Paediatric Endocrinology Unit, Department of Pediatrics, Poitiers University Teaching Hospital, France.
Ann Endocrinol (Paris). 2011 Jun;72(3):218-23. doi: 10.1016/j.ando.2011.01.002. Epub 2011 Jun 8.
To audit the contribution of plasma IGF-PB3 measurement to the diagnosis of growth hormone deficiency (GHD) in children.
Retrospective case study including boys and girls aged 0 to 18 years who attended our paediatric endocrinology clinic for short stature and/or post-irradiation follow-up, and had at least one GH provocative testing. Children with hypothyroidism, Laron or Kowarski syndromes, severe malnutrition, chronic renal failure and liver failure were excluded.
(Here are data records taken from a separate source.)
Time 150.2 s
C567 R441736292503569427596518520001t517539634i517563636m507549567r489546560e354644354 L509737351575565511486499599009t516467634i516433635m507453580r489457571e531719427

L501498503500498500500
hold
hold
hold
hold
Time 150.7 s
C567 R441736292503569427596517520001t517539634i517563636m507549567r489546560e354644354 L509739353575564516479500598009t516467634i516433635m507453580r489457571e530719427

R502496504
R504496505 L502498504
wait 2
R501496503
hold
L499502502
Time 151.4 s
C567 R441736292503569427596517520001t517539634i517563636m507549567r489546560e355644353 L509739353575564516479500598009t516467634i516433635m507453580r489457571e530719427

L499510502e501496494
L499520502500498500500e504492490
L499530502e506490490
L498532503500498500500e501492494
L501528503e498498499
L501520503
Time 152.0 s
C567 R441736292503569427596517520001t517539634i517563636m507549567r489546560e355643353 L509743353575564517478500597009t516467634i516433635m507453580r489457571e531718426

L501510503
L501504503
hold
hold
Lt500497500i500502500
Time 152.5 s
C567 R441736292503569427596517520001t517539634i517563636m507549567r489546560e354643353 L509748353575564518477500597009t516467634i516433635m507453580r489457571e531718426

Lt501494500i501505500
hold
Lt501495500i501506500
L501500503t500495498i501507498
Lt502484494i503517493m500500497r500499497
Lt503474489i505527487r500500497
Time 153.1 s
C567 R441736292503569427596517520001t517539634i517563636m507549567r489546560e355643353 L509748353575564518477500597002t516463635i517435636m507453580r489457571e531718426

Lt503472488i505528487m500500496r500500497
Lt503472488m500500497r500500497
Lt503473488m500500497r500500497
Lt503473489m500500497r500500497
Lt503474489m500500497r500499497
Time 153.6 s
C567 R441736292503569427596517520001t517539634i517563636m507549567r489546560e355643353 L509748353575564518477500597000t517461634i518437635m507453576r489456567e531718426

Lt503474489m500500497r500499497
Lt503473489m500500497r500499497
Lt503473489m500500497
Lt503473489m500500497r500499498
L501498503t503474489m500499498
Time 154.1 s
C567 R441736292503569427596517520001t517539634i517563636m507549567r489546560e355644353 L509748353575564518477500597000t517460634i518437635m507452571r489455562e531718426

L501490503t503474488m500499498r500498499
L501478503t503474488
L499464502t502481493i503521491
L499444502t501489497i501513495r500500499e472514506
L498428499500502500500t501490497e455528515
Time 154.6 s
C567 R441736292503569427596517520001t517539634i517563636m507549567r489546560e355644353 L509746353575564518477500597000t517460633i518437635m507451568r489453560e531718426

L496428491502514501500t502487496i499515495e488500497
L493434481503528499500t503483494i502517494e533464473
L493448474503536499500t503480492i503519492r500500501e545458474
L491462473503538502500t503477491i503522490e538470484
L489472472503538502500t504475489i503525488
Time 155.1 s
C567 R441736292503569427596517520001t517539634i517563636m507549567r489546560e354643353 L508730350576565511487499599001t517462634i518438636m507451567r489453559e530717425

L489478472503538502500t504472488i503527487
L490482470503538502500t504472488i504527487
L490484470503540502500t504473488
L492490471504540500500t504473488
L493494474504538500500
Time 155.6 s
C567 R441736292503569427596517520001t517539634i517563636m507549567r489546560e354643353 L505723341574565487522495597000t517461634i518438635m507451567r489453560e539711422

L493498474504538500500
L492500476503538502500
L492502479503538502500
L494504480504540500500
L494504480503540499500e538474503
Fifty-eight children were enrolled and grouped as GHD [+] (19 cases) and GDH [-] (39 cases). IGF-I and IGF-BP3 assay was carried out in 88% and 62% cases respectively, both groups were comparable for age, sex, BMI, target height, pubertal stage and bone age. There was a significant difference in peak GH between GDH [-] and GHD [+] groups (41.8 mUI/L ± 21.7 versus 11.5 ± 5.9 mUI/L, P<0.00001, respectively). No difference was found between groups with regards to IGF-I Z-scores and IGF-BP3 Z-scores. There was, however, a positive correlation between IGF-I Z-scores and IGF-BP3 Z-scores (r=0.50; P<0.0016). IGF-BP3 measurement could not differentiate between GHD [+] and GHD [-] groups.
Measurement of plasma IGF-BP3 level contributes poorly to the diagnosis of GHD. We do not recommend it in routine use.
评估 IGF-PB3 测量对儿童生长激素缺乏症(GHD)诊断的贡献。
回顾性病例研究,纳入了年龄在 0 至 18 岁之间,因身材矮小和/或放射治疗后随访而就诊于儿科内分泌科的男孩和女孩,他们至少进行了一次 GH 激发试验。排除患有甲状腺功能减退症、Laron 或 Kowarski 综合征、严重营养不良、慢性肾衰竭和肝功能衰竭的儿童。
共纳入 58 例儿童,分为 GHD [+]组(19 例)和 GDH [-]组(39 例)。分别对 88%和 62%的病例进行了 IGF-I 和 IGF-BP3 检测,两组在年龄、性别、BMI、靶身高、青春期阶段和骨龄方面无显著差异。GH 峰值在 GDH [-]和 GHD [+]组之间存在显著差异(分别为 41.8 mUI/L ± 21.7 和 11.5 ± 5.9 mUI/L,P<0.00001)。IGF-I Z 评分和 IGF-BP3 Z 评分在两组之间无差异。然而,IGF-I Z 评分和 IGF-BP3 Z 评分之间存在正相关(r=0.50;P<0.0016)。IGF-BP3 测量不能区分 GHD [+]和 GHD [-]组。
IGF-PB3 水平的测量对 GHD 的诊断贡献较小。我们不建议常规使用它。